The present invention resides in a method for manufacturing a glass preform, which comprises the step of:

    • heat treating a soot preform in a muffle tube, wherein the muffle tube is made of silicon carbide, and a density of said silicon carbide is 3.0 g/cm3 or more.

Further, the present invention resides in an apparatus for manufacturing a glass preform, which comprises:

    • a muffle tube for heat treating a soot preform therein,
      wherein the muffle tube is made of silicon carbide, and a density of said silicon carbide is 3.0 g/cm3 or more.

Other and further features and advantages of the invention will appear more fully from the following description, taken in connection with the accompanying drawings.

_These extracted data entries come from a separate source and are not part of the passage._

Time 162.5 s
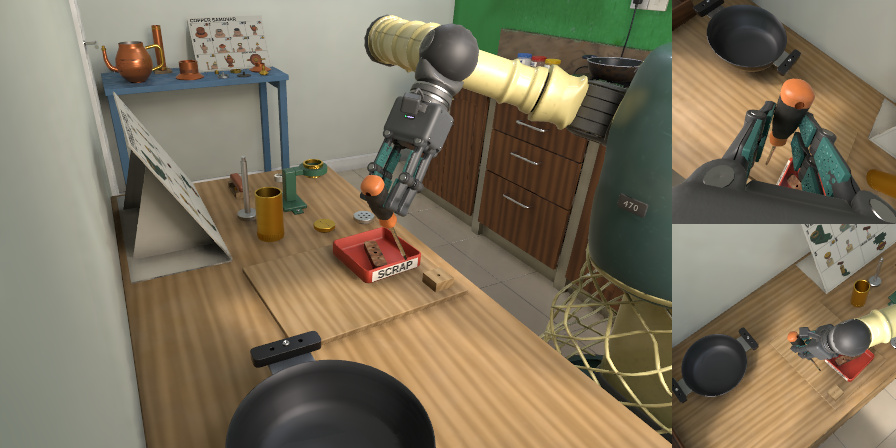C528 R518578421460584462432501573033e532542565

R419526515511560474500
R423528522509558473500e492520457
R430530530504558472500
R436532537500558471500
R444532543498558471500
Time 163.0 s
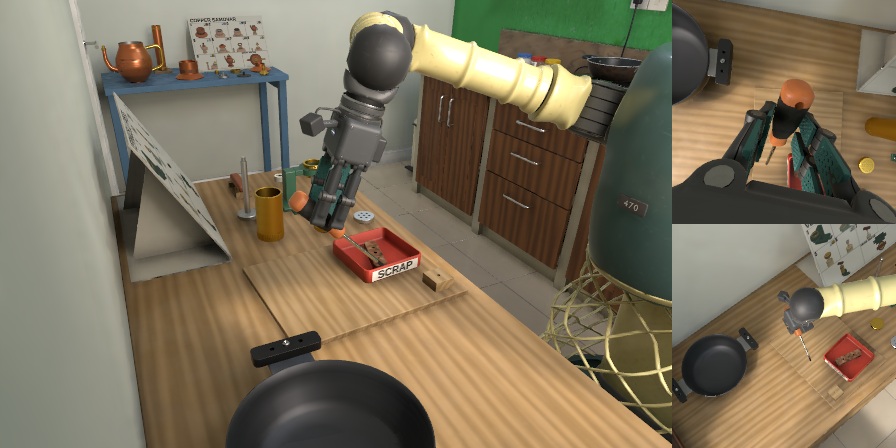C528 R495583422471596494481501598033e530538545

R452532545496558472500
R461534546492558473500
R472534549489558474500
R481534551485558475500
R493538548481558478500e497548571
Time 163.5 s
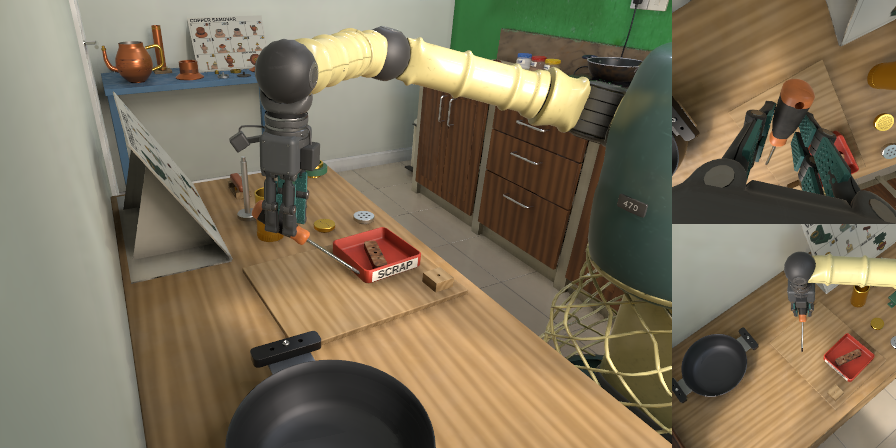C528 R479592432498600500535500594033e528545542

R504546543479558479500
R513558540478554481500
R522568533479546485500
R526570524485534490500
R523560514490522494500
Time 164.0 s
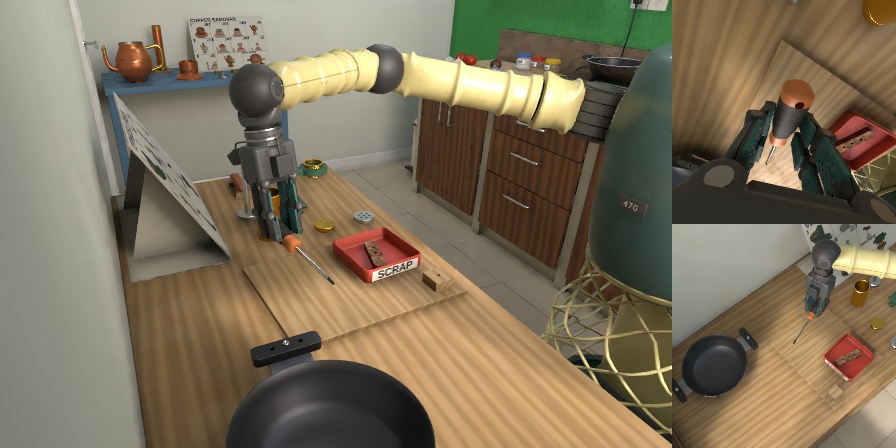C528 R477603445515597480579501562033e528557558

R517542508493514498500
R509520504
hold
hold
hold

BRIEF DESCRIPTION OF THE DRAWINGS

FIG. 1 is a cross sectional view schematically showing an embodiment of the heat-treating apparatus of the present invention which is an apparatus for manufacturing a glass preform;

FIG. 2(a) is a sectional view of a part of a silicon carbide muffle tube; and FIG. 2(b) is a partially-enlarged sectional view of FIG. 2(a);

FIG. 3 is a graph showing a refractive index profile of a dispersion-compensating fiber (DCF) manufactured in Example 3 stated below;

FIG. 4 is a sectional view schematically showing another embodiment of the heat-treating apparatus of the present invention which is an apparatus for manufacturing a glass preform; and

FIG. 5 is a sectional view schematically showing still another embodiment of the heat-treating apparatus of the present invention which is an apparatus for manufacturing a glass preform

DETAILED DESCRIPTION

The present inventors have studied keenly and found the following. That is, an increased density of silicon carbide used as a muffle tube decreases fine convex and concave portions on the surface of the muffle tube, to thereby reduce consumption of the muffle tube even if the muffle tube is exposed to a chlorine- or fluorine-series gas. Further, by using a high-density silicon carbide to form a muffle tube, and further by carrying out a more dense silicon carbide coating, even if the muffle tube is consumed, the inside and outside of the muffle tube can be air-tightly separated, which completely avoids corrosion of the furnace body surrounding the muffle tube. Further, the silicon carbide muffle tube is strong to a heat shock, and is not damaged even when it is heated to 1600° C. or higher and then cooled with the power turned off. Further, the temperature of the apparatus can be increased rapidly from a low temperature level.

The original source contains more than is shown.